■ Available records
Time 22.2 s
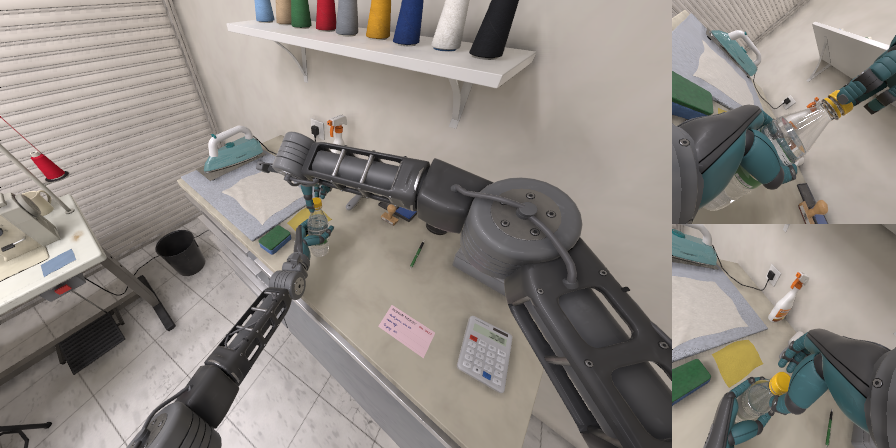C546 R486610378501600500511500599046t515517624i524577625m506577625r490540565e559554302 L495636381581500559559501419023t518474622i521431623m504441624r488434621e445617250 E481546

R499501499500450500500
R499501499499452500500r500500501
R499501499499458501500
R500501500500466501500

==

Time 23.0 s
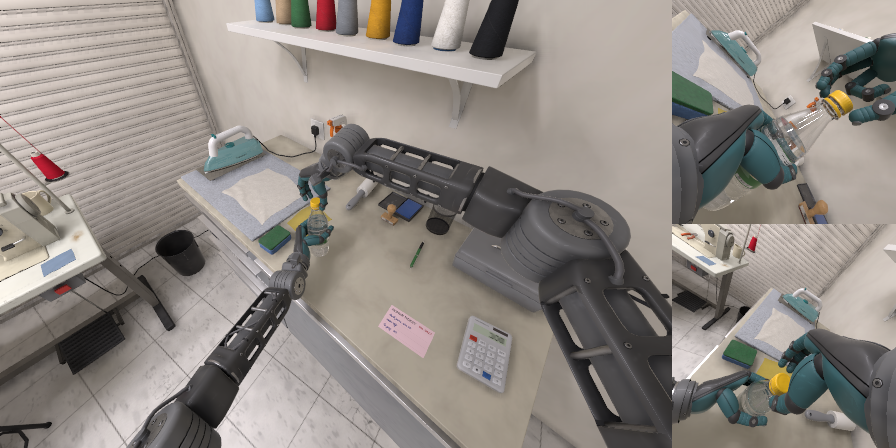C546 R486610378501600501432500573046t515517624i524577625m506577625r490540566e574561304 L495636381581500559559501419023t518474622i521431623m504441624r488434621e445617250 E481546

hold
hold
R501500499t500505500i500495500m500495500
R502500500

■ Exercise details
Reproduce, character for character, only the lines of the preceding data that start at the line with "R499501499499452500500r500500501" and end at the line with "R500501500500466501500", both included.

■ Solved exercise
R499501499499452500500r500500501
R499501499499458501500
R500501500500466501500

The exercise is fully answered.